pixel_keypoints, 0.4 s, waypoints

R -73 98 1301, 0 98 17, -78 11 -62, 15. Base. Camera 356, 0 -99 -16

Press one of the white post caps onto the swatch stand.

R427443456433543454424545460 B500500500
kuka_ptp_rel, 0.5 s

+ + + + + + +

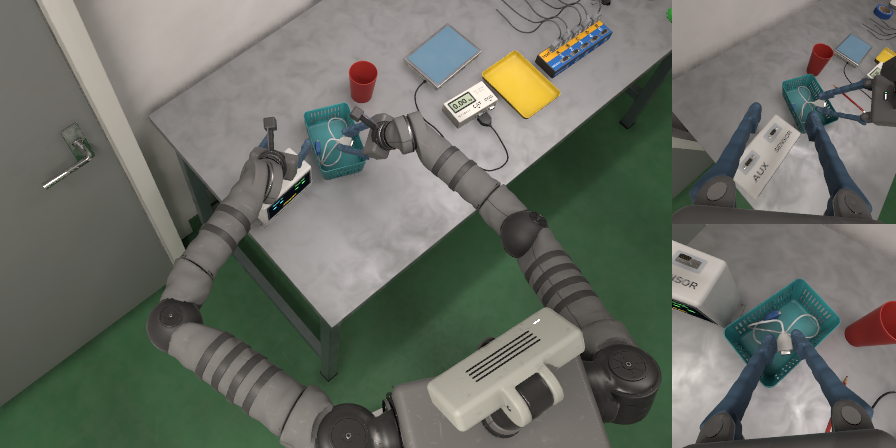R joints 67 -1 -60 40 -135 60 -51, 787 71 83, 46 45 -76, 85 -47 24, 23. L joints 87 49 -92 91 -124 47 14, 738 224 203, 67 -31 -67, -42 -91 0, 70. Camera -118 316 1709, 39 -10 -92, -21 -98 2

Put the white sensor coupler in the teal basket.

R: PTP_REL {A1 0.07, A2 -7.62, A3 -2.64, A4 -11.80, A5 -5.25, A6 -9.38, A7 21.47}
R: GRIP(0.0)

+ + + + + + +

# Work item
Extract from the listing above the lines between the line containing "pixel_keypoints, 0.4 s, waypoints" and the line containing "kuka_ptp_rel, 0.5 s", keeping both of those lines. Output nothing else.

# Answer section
pixel_keypoints, 0.4 s, waypoints

R -73 98 1301, 0 98 17, -78 11 -62, 15. Base. Camera 356, 0 -99 -16

Press one of the white post caps onto the swatch stand.

R427443456433543454424545460 B500500500
kuka_ptp_rel, 0.5 s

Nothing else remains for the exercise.